A. 市区町村・保険者によって異なりますが、概ね1〜2週間が目安です。急ぎの入院が決まった場合は窓口に事情を説明し、申請中の旨を医療機関に伝えた上で後日提出できるか確認してください。
Q3. 同じ世帯で健康保険の種類が違う家族がいる場合はどうなりますか?
A. 保険の種類ごとに申請先・判定基準が異なります。たとえば夫が国保・妻が協会けんぽの場合、それぞれの保険者に別々に申請が必要です。世帯の非課税判定は住民票上の世帯全員で行われますが、申請手続きは各保険者に対して行います。
Q4. 生活保護受給者も申請が必要ですか?
A. 生活保護受給者は医療扶助として別の制度が適用されるため、通常この認定証の申請は不要です。担当のケースワーカーに確認してください。

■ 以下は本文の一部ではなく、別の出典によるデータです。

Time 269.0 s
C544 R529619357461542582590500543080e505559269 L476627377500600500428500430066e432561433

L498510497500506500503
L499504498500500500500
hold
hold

Q5. 認定証を紛失した場合はどうすればよいですか?
A. 保険者(市区町村または健康保険組合等)に再交付の申請をしてください。本人確認書類と保険証を持参して窓口へ行くか、保険者によっては郵送での再交付申請も可能です。再交付手数料は通常かかりません。

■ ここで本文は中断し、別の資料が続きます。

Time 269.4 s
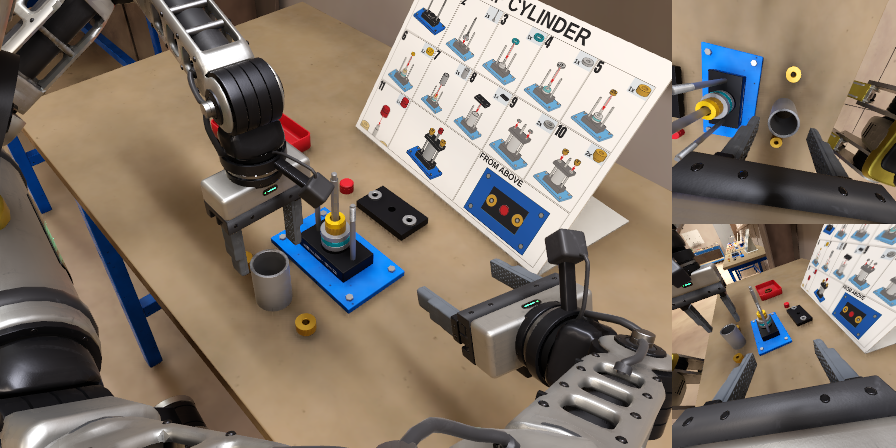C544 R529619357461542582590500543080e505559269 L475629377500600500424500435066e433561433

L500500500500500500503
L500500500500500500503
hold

Q6. 「限度額適用認定証」と「限度額適用・標準負担額減額認定証」は別物ですか?
A. はい、別物です。「限度額適用認定証」は低所得者以外も対象となる認定証(主に区分エ・ウ・イ等)で、食事代の減額効果はありません。「限度額適用・標準負担額減額認定証」は本記事で解説している低所得者向けのもので、食事代の210円・100円への減額も含まれます。申請の際は「食事代の減額もしたい」と伝えると確実です。
まとめ:申請前に確認すべき3つのポイント
✅ チェックリスト
□ 1. 世帯員全員の住民税が非課税か確認する
→ 市区町村の「課税(非課税)証明書」で確認可能
□ 2. 世帯の合計所得を計算して区分I・IIのどちらか確認する
→ 給与所得 = 収入 − 給与所得控除
→ 82万円以下 → 区分II(食事代210円)
→ 0円 → 区分I(食事代100円)
□ 3. 更新期限(毎年7月)をカレンダーに登録する
→ 8月以降も継続使用するには7月中に更新申請が必要
減額認定証は「知らなかった」だけで数万円の損失につながる制度です。要件を満たしていると思ったら、まず市区町村窓口または加入保険者に問い合わせることを強くおすすめします。過去分の差額請求も2年以内であれば可能ですので、心当たりのある方はぜひ確認してみてください。
参考情報
– 厚生労働省「高額療養費制度を利用される皆さまへ」
– 全国健康保険協会「限度額適用・標準負担額減額認定証について」
– 各市区町村の国民健康保険担当窓口免責事項:本記事の情報は執筆時点(2026年)のものです。制度改正や自治体ごとの取り扱いの違いにより変更される場合があります。最新情報は各保険者・市区町村窓口にてご確認ください。
よくある質問(FAQ)
Q. 限度額適用・標準負担額減額認定証は誰が申請できますか?
A. 世帯全員が市町村民税非課税であれば基本的に対象です。一人でも課税者がいると対象外になるため、世帯全員の税務状況を確認してください。
Q. 減額認定証と高額療養費制度の違いは何ですか?
A. 減額認定証は事前申請で窓口がその場で減額され、食事代も安くなります。高額療養費は事後申請で2〜3ヶ月後の払い戻しで、食事代は対象外です。
Q. 入院時の食事代はいくら節約できますか?
A. 区分IIなら1食210円、区分Iなら1食100円になります。10日間入院なら6,000円以上の差が出る場合もあります。
Q. 減額認定証の有効期間はどのくらいですか?
A. 原則として1年間です。毎年更新が必要なため、期限切れ前に再申請手続きを行ってください。
Q. 区分IとIIの違いは何ですか?
A. 月額自己負担限度額は同じ8,000円ですが、食事代が異なります。区分I(合計所得0円)なら1食100円、区分II(合計所得82万円以下)なら1食210円です。